13.12.24

Dr. Süleyman Pekin / Önsöz

                                               


                                               

İnsan Olma 

ve 

İnsan Olarak Kalma 

Hakkı

 

 ÖNSÖZ

 

       Acı duyabiliyorsan canlısın; başkalarının acısını duyabiliyorsan insansın” demiş ya Lev Tolstoy, biz de SAGEN YAZARLAR GRUBU olarak “İnsan Olma ve İnsan Olarak Kalma Hakkı” üzerine ‘Kolektif’ yani ortaklaşa bir çalışma başlattık. Aslında grubun kesişim kümesi, ortak paydası ve dahi isim babası olan Sabahattin GENCAL Hocamız başlattı; bizler de peşinden gittik, iyi ettik inşallah…

       Kitabın Serüvenini zaten önceki fasılda bizâtihi Sabahattin Hocamızın kaleminden ve kelâmından takip etmişsinizdir. Biz de sözün önü bâbında kitaba isim olan başlığı şerh etmek isteriz: Arapça ‘ins’ (tekil kişi) kökünden gelen insan, beşer topluluğu bağlamında ve insanlık yani insan olma edimi bağlantısında bir sözcük. Dolayısıyla ‘insan olma’ bir olgunluk ve pişmişlik/yetişmişlik hâli bildiriyor. ‘İnsan kalma’ ise yaşama olgunluğunu sürdürülebilir kılma olsa gerek. İnsanlığa erişenin tekraren ins hâline düşmemesi yani.

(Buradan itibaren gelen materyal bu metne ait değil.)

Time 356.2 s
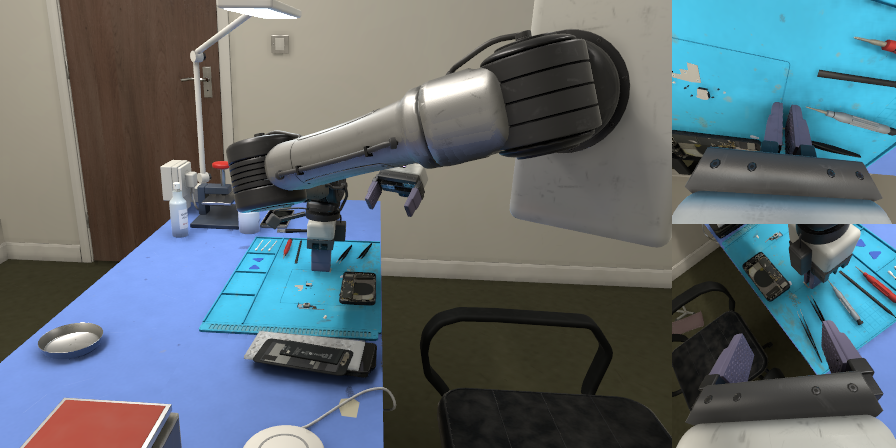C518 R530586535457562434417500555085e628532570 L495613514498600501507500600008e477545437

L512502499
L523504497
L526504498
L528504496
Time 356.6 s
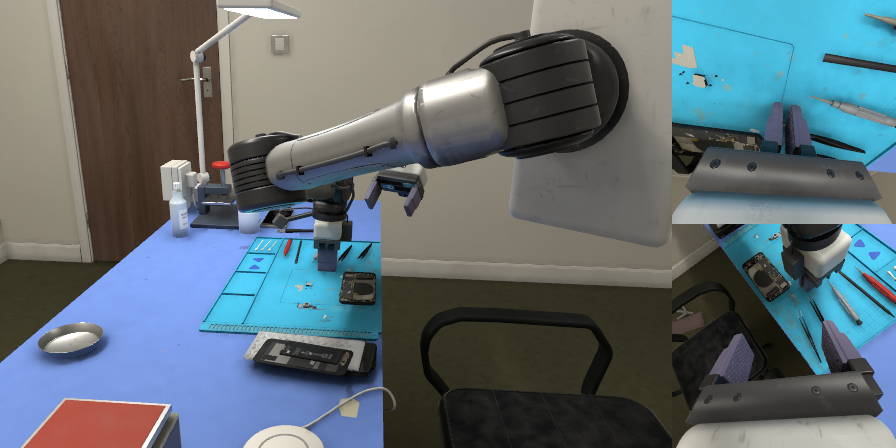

       ‘Hak’ ise gerçek demek, hatta sâbit gerçek. Hakkın çoğulu olan ‘hukuk’ da insan haklarını, insanî gerçekleri çağrıştırıyor. Haktan doğan hakikat da gerçeklik, doğruluk sâbitliği mânâlarında. Kuran’da yüzlerce kez geçer. En meşhurlarından olan Asr 3‘te hakk hususunda tavsiyeleşmek ve direnç göstermek öne çıkarılır.

       52 âyetten ibaret Hakka Sûresi o gerçekliği “Sicili sağ eline tutuşturulan der ki: Alın, okuyun karnemi! Zaten hesabımla yüzleşeceğim biliyordum” ile “Sicili sol eline tutuşturulana gelince; Eyvah! Keşke gösterilmeseydi, der” sarkacında aktarır. Sanki buradaki gerçeklik de insan olma ve insan olarak kalma ile insanlıktan çıkma, insan olarak kalamama durumlarının ikisini biden imliyor.

       Yine Kutsal Kitap’ta yüzden fazla kez geçen ‘insan’ kelimesi aynı zamanda 31 âyetlik bir sûre ve “Anılmaya değer bir şey değilken insanın üzerinden çok uzun bir süre geçti”ğinin hatırlatıcısı. Sonrasında da yaratılma gerekçesi ve duyumsayan, gözlemleyebilen bir varlık olarak aydınlanma yolundaki edimlerinin nasıl ödüllendirileceği betimlenir.

       Ve biz de hâlâ, işte o ‘sonrası’ndayız; edimlerimizi insan olma ve insan kalma hakkı üzerine inşa etme eğilimindeyiz. En azından bu kitap içindeki beyanlar o merâmın bir hüsn-ü niyet izhârı hükmünde. Mevlâ, mânâsını ve muhtevâsını sicilimize kaydeyleye… 13.12.2024  

                                                                               İÇİNDEKİLER

                                                                                                             

Dr. Süleyman PEKİN

Eğitimci, tarihçi yazar ve şair; sendikacı ve dış politika analisti. 

https://sabahatti.blogspot.com/2023/09/dr-suleyman-pekin.html

 

1 yorum:

  1. Sayın Hocam, Yazınızda belirttiğiniz gibi: "İnsan olma" bir olgunluk ve pişmişlik /yetişmişlik hâli bildiriyor. "insan Kalma " ise yaşama olgunluğunu sürdürülebilir kılma olsa gerek." deyişinize içtenlikle katılıyorum.
    Yüzyıllar öncesinden; Bizden ya da dünyanın diğer ülkelerinden bilgelerin, ozanların, düşünür ve sanatçıların dile getirdikleri İNSAN' la ilgili görüşler, günümüzde de değerini kaybetmemiş, güncelliğini korumuş.
    Halâ savaşların, çıkar ilişkilerinin, haksızlıkların sürdüğü bir dünyada, İNSANLIK adına yanlış uygulamalar, güç savaşları devam ediyor.
    Seyirciler ve alkışlayanlar olduğu sürece , olumlu gelişme ve değişimler belki imkânsız değil ama, çok zor görünüyor.